Los procedimientos experimentales con ratones fueron aprobados por el Comité de Cuidado de Animales de la Universidad McGill (protocolo 4966).

1. Preparación de extractos de proteínas de las células cultivadas

  1. Lavar las células cultivadas dos veces con 10 ml de fosfato enfriada con hielo de solución salina tamponada (PBS).
  2. Raspe células adherentes ya sea con una goma de policía o un raspador de células de plástico en 1 ml de suspensión de PBS, la transferencia enfriado con hielo en un tubo de microcentrífuga de 1,5 ml.
  3. Girar en una microcentrífuga durante 5 min a 700 xg, a 4 ° C. Aspirar PBS.
  4. Añadir 100 l de tampón de lisis citoplasmática helado (Tabla 1) por 10 7 células, y la pipeta hacia arriba y abajo.
  5. Incubar en hielo durante 20 min.
  6. Centrifugado durante 10 minutos a toda velocidad en una microcentrífuga a 4 ° C.
  7. Pellet Descartar. Transferir el sobrenadante a un nuevo tubo de 1.5 ml y mantener en hielo.
  8. Detconcentración ermine proteína (normalmente 1 - 10 mg / l) utilizando el ensayo de Bradford 23.
  9. Alícuotas y celulares tienda extractos a -80 ° C hasta su uso.

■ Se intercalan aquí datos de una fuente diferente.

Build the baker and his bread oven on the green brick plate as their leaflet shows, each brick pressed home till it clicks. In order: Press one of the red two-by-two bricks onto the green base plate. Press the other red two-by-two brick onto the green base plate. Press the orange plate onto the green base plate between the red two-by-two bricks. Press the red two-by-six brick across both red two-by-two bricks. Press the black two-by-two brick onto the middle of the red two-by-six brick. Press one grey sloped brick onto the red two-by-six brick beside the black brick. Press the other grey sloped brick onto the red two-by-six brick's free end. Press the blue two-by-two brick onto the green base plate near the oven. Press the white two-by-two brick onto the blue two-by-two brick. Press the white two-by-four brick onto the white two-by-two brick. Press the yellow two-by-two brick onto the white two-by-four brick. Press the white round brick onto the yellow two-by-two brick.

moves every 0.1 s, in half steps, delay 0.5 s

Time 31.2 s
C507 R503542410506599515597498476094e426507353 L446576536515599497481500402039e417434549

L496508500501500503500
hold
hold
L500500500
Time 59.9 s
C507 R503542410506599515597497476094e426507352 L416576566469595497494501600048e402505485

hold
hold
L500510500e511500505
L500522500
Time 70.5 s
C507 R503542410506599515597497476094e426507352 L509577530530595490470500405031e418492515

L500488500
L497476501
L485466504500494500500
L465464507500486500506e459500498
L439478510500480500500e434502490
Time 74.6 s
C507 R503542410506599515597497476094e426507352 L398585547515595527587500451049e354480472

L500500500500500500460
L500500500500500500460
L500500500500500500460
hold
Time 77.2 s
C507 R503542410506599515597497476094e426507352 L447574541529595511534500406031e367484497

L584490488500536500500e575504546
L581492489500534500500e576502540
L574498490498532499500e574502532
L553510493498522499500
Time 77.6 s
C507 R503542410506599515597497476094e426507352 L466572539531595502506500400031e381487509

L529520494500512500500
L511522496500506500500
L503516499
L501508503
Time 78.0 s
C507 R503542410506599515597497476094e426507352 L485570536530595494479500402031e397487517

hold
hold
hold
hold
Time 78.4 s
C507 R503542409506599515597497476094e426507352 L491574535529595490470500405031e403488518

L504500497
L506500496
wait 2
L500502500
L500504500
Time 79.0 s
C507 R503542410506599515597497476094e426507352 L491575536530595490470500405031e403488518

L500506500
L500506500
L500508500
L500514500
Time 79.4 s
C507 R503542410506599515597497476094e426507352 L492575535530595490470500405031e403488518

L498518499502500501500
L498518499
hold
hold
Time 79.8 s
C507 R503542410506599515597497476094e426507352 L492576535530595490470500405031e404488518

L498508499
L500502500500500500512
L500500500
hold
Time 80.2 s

2. Preparación de extractos de proteínas de ratón hígado y el bazo

  1. La eutanasia a un ratón con inhalación de CO2.
  2. Coloque el animal sacrificado en un cojín limpio sobre una tabla de disección. Abra el abdomen con unas tijeras.
  3. Diseccionar el hígado y el bazo mediante el uso de tijeras y fórceps, y enjuagar cada tejido en PBS aproximadamente 50 ml de hielo-frío.
  4. Inmediatamente cortar tejidos en trozos pequeños con un bisturí (por ejemplo: aproximadamente 1 - 2 mm 3).
  5. Sin demora, poner trozos de tejidos en un criotubo fresco y luego haga presión para congelar en nitrógeno líquido. Tienda complemento congelados alícuotas de tejido a -80 ° C hasta su uso.
  6. Homogeneizar una pieza de tejido congelado (aproximadamente 1 - 2 mm 3) en 0,25 hasta 0,5 ml detampón de lisis enfriado con hielo citoplásmica (Tabla 1) con un homogeneizador de tejidos durante 10 s.
  7. Transferencia homogeneizado a 1,5 ml tubo de microcentrífuga y enfriar en hielo durante 20 min.
  8. Centrifugado durante 10 minutos a toda velocidad en una microcentrífuga a 4 ° C.
  9. Deseche pellet y transferencia sobrenadante en un nuevo tubo de microcentrífuga de 1,5 ml. Mantener en hielo.
  10. Determinar la concentración de proteína (normalmente 1 - 10 mg / l) utilizando el ensayo de Bradford 23.
  11. Alícuotas y celulares tienda extractos a -80 ° C hasta su uso.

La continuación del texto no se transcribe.